You weren't asking a question, really. You were telling us it had already taken too long, something you'd have no way of knowing.

I believe I said we've wasted more time on it already than is typically spent on something that yields no results, as it has done.

What exactly do you believe is different about an embryonic stem cell and an adult stem cell? I will give you a hint, one is an undifferentiated cell among differentiated cells that is pluripotent and one is an undifferentiated cell that is pluripotent. Why has this gone on for so many pages?

Have you really been sitting around all this time, thinking that whether or not researchers use embryonic or adult cells is just a matter of personal preference? Good grief.

What are the similarities and differences between embryonic and adult stem cells? [Stem Cell Information]
 
Absolutely, this is a success for adult rather than embryonic stem cells. I found it interesting, and the implication that adult stem cells may not be able to produce it in sufficient quantities to make a true difference, but that embryonic stem cells might be able to, seemed relevant.

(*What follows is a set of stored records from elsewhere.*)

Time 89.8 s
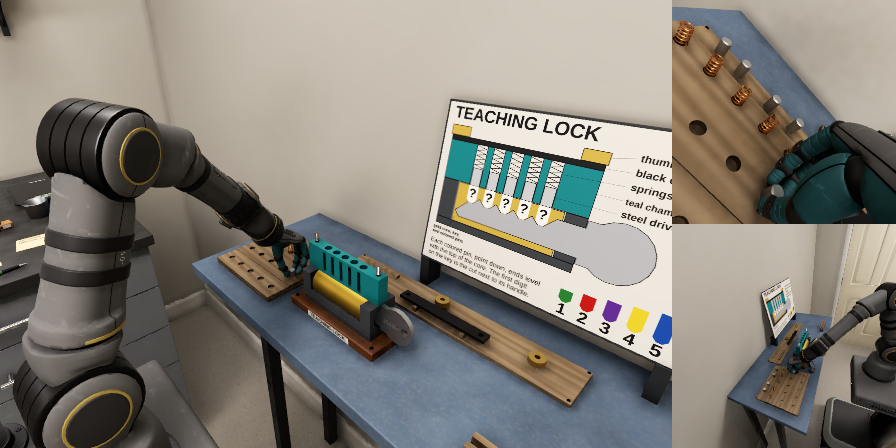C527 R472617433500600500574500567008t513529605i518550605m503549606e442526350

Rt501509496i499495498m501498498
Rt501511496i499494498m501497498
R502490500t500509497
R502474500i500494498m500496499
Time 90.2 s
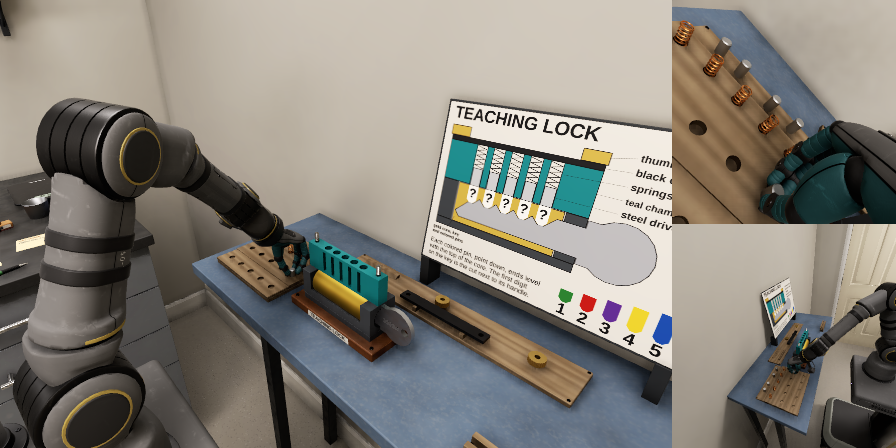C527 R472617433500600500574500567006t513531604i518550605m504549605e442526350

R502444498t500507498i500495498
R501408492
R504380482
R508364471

My knowledge of the subject is very limited, but the easily reproduced nature of embryonic stem cells compared to adult stem cells is one of the few things I've repeatedly seen given as an example of the differences between them, and why embryonic stem cell research may be an important thing to study either separately or in concert with adult stem cell research.

Again, you are comparing apples to apples. Can we at least get that clear? The only difference is where they come from.

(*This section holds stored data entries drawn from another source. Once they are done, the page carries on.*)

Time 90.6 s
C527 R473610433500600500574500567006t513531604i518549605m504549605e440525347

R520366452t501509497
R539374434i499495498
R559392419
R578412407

Are you saying that embryonic and adult stem cells are no different? All the information I've ever seen has claimed that there are definitely differences between the two.

Of course there are differences. The main one is that, unlike what Furthur says, adult stem cells are NOT considered to be "pluripotent". They are, rather, considered to be "multipotent". It's the main reason that they appear to be much easier to control and made to do what the researchers want, rather than going wild and creating teratomas, the way embryonic stem cells have been known to do.
 
I believe I said we've wasted more time on it already than is typically spent on something that yields no results, as it has done.

What exactly do you believe is different about an embryonic stem cell and an adult stem cell? I will give you a hint, one is an undifferentiated cell among differentiated cells that is pluripotent and one is an undifferentiated cell that is pluripotent. Why has this gone on for so many pages?

Have you really been sitting around all this time, thinking that whether or not researchers use embryonic or adult cells is just a matter of personal preference? Good grief.

What are the similarities and differences between embryonic and adult stem cells? [Stem Cell Information]

Well, thanks for the confirming link, appreciate it. Other than that, I never said anything about personal preference. Good Grief!
 
Again, you are comparing apples to apples. Can we at least get that clear? The only difference is where they come from.

Are you saying that embryonic and adult stem cells are no different? All the information I've ever seen has claimed that there are definitely differences between the two.

Of course there are differences. The main one is that, unlike what Furthur says, adult stem cells are NOT considered to be "pluripotent". They are, rather, considered to be "multipotent". It's the main reason that they appear to be much easier to control and made to do what the researchers want, rather than going wild and creating teratomas, the way embryonic stem cells have been known to do.

That is true, though we use hematopoietic stem cells because they have the most potential to be pluripotent, IE we can force them to become other cell types easily because they express the most proteins and genes. Other than that, adult stem cells can only become the same type of tissue they were derived from, again why the hemaopeitic stem cells. If it is better to have mulipotent cells, then why do we go for blood cells and force them to become other cells? I do not agree that researchers think it is better to have them at all.